The article presents the calculation-and-theory-based research results to examine the possibility for using the jet thrust impulse to increase a penetration depth of high-velocity penetrator modules. Such devices can be used for studies of Earth surface layer composition, and in the nearest future for other Solar system bodies too. Research equipment (sensors and different instruments) is housed inside a metal body of the penetrator with a sharpened nose that decreases drag force in soil. It was assumed, that this penetrator is additionally equipped with the pulse jet engine, which is fired at a certain stage of penetrator motion into target.

The penetrator is considered as a rigid body of variable mass, which is subjected to drag force and reactive force applied at the moment the engine fires.
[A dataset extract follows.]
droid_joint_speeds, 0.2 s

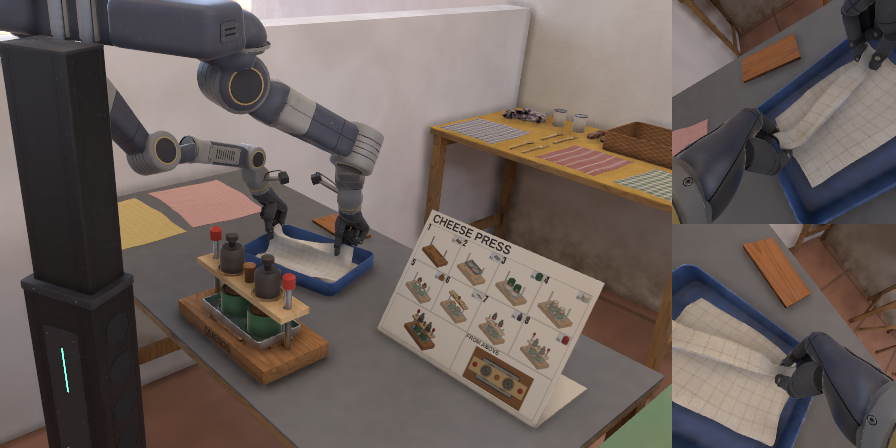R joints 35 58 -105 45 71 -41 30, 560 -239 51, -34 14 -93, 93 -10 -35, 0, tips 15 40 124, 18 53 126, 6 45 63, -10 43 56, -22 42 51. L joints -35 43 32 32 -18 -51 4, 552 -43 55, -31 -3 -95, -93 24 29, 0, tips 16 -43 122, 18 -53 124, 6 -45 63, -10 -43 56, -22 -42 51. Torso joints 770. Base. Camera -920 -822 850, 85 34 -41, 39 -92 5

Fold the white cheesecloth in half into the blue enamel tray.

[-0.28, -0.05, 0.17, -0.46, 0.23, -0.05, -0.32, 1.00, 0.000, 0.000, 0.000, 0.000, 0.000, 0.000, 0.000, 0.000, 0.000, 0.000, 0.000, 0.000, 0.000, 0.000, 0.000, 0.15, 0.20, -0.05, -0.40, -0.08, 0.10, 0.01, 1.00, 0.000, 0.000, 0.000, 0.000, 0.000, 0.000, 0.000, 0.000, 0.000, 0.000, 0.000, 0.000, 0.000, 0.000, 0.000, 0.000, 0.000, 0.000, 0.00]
A drag force was represented with a binomial empirical law, and penetrator nose part was considered to be conical. The jet thrust force was supposed to be constant during its application time. It was in accordance with assumption that mass flow and flow rate of solid propellant combustion products were constant. The amount of propellant in the penetrator was characterized by Tsiolkovsky number Z, which specifies the ratio between the fuel mass and the penetrator structure mass with no fuel.
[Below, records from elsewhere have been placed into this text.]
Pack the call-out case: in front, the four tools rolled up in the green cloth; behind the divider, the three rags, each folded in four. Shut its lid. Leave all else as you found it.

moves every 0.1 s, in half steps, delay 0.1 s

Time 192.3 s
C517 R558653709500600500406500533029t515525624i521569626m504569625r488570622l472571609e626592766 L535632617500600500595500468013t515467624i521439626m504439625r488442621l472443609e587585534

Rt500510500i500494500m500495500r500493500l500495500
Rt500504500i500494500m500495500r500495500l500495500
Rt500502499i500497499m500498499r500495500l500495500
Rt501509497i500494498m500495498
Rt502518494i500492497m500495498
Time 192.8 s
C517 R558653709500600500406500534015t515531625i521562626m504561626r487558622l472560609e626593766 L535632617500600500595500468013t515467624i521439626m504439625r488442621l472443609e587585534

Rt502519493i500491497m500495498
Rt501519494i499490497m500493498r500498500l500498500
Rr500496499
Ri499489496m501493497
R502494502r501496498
The system of equations to describe the penetrator dynamics was given in dimensionless form using the values aligned with penetration of an equivalent inert penetrator as the time and penetration depth scales. Penetration dynamics of penetrator represented in this form allowed to eliminate the influence of penetrator initial mass and its cross-section diameter on the solution results. The lack of such dependency is convenient for comparing the calculation results since they hold for penetrators of various initial masses and cross-sections.

To calculate the penetration a lunar regolith was taken as a soil material. Calculations were carried out for initial velocities of interaction between the penetrator and the soil within the range of 250 and 1500 m/s with Tsiolkovsky number from 0.1 to 0.5. Obtained results show that there are optimal times when the jet thrust engine "switches on" and operates, thus providing a maximum increase in penetration depth. This time optimum is due to two competitive factors associated with the reactive projectile penetration. On the one hand, there is an additional reactive force that contributes to penetration depth increase. On the other one, due to fuel combustion, the penetrator mass decreases, thereby leading to its reduced penetration capability.

It was shown that a value of Tsiolkovsky number has a significant influence on the motion of penetrator using a jet engine. With raising Z, a penetration depth increases as well. At initial velocity of 500 m/s and optimal time parameters of reactive pulse, penetration depth increases almost by 40% for Z = 0,1, 90 % for Z = 0,25, and 2.5 times for Z = 0,5. As initial velocity of the penetrator grows, effectiveness of additional reactive acceleration significantly decreases. This is due to decreased relative portion of chemical energy of rocket propellant combustion as compared to the initial kinetic energy of penetrator with its reducing velocity.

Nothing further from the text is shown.